In this tutorial, we will:
Perform object detection on custom images using Tensorflow Object Detection API
Use Google Colab free GPU for training and Google Drive to keep everything synced.
Detailed steps to tune, train, monitor, and use the model for inference using your local webcam.
I have created this Colab Notebook if you would like to start exploring. It has some steps and notes that were not mentioned here. I suggest looking at it after reading this tutorial.

Model Inference on the Equilibrium, 2002 Video Clip
Let’s get started, shall we?
Road Map:
1. Gathering Images and Labels.
2. Setting up the environment.
3. Importing and Installing Required Packages.
4. Preprocessing Images and Labels.
5. Downloading Tensorflow model.
6. Generating TFRecords.
7. Selecting and Downloading a Pre-trained model.
8. Configuring the Training Pipeline.
9. Tensorboard.
10. Training.
11. Export the trained model.
12. Webcam Inference.
1. Gathering Images and Labels.
I will be using pictures of pistols. The original dataset was collected and labeled by the University of Granada in Spain. The dataset contains 3,000 pictures of guns in various positions, rotations, backgrounds, etc. The guns are already labeled as well (not the best). You may use your own images or use the dataset I am using here!
➊. Collecting Images:
If you have your images already collected, great! If not, depending on your problem, you can take pictures from your phone or scrape Google for images.
Remember: Garbage In = Garbage Out. Choosing the images is the most important part!
Here are some tips that might help when collecting your images:
At least 50 images for each class. The more, the better! Get even more if you are detecting only one class.
Images with random objects in the background.
Various background conditions; dark, light, in/outdoor, etc.
One of the easiest ways to collect images is by using google-images-download. You may also download the images using this tutorial, it provides multiple ways to collect images from Google.
Save your images in a folder called images
Note: Make sure all the images are .jpg, you might get errors when training if the images are in different extensions.
➋. Labeling Images:
Once you have your images gathered, it’s time to label them. There are many tools that can help you with labeling your images. Perhaps, LabelImg is the most popular and easiest to use. Using the instructions from the github repo, download and install it on your local machine.
Using LabelImg is easy, just remember to:
Create a new directory for the labels, I will name it annotations
In LabelImg, Click on Change Save Dir and select the annotations folder.
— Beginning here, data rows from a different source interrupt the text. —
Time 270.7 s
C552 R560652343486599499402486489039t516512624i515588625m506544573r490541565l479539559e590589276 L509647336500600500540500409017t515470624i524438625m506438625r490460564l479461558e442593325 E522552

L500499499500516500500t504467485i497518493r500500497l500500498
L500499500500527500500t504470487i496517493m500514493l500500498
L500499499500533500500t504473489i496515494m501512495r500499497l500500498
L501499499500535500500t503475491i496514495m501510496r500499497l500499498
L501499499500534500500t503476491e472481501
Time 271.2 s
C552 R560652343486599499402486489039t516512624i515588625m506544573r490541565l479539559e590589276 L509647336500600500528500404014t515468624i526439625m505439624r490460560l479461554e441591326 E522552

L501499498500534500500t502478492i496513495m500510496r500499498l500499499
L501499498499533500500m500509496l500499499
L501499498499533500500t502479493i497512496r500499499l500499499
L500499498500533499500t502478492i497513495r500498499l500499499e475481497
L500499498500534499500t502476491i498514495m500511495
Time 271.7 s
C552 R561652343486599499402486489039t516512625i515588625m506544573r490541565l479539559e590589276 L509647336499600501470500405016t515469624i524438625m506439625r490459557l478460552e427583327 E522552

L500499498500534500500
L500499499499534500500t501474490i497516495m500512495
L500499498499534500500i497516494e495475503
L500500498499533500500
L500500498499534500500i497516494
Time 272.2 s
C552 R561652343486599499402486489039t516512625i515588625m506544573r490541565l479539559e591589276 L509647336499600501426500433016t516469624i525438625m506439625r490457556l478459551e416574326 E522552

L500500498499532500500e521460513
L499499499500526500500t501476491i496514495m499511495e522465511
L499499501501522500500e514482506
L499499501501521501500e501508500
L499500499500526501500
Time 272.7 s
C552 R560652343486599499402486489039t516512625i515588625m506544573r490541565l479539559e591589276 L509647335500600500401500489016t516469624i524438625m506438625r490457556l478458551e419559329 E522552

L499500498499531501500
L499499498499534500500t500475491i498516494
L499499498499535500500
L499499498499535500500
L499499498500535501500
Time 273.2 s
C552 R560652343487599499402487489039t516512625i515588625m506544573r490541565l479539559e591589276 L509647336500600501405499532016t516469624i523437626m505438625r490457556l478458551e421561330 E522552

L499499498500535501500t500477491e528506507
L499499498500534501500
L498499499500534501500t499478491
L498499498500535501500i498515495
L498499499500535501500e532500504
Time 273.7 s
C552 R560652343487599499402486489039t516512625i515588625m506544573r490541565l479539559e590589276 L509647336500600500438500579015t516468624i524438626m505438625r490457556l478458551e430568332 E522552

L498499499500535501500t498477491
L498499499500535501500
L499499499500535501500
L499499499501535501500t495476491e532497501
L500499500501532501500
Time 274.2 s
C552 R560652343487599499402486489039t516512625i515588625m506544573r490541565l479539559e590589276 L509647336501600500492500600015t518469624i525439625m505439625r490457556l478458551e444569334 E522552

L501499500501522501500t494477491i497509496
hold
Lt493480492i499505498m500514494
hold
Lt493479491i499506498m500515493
This is where the labels/annotations will be saved.
Click on Open Dir and select the images folder.
Use the shortcuts to make this faster.

Shortcuts for MacOS:
_____
| CMD + s | Save the label
_
| w | Create a box
_
| d | Next image
| a | Previous image
_
| CMD + + | Zoom in
| CMD + – | Zoom out
_____
By default, The labels will be in PascalVOC format. Each image will have one .xml file that has its labels. If there is more than one class or one label in an image, that .xml file will include them all.
2. Setting up the environment.
➊. Set up The Google Colab Notebook:
Create a new Notebook.
From the top left menu: Go to Runtime > Change runtime type > select GPU from hardware accelerator. Some pretrained models support TPU. The pretrained model we are choosing in this project only supports GPU.
(Highly Recommended) Mount Google Drive to the Colab notebook:
When training starts, checkpoints, logs and many other important files will be created. When the kernel disconnects, these files, along with everything else, will be deleted if they don’t get saved on your Google Drive or somewhere else.
The kernel disconnects shortly after your computer sleeps or after using the Colab GPU for 12 hours. Training will need to be restarted from zero if the trained model did not get saved.²
I also highly recommend downloading Google Backup and Sync app so it’s easier to move and edit files as well as to keep everything synchronized.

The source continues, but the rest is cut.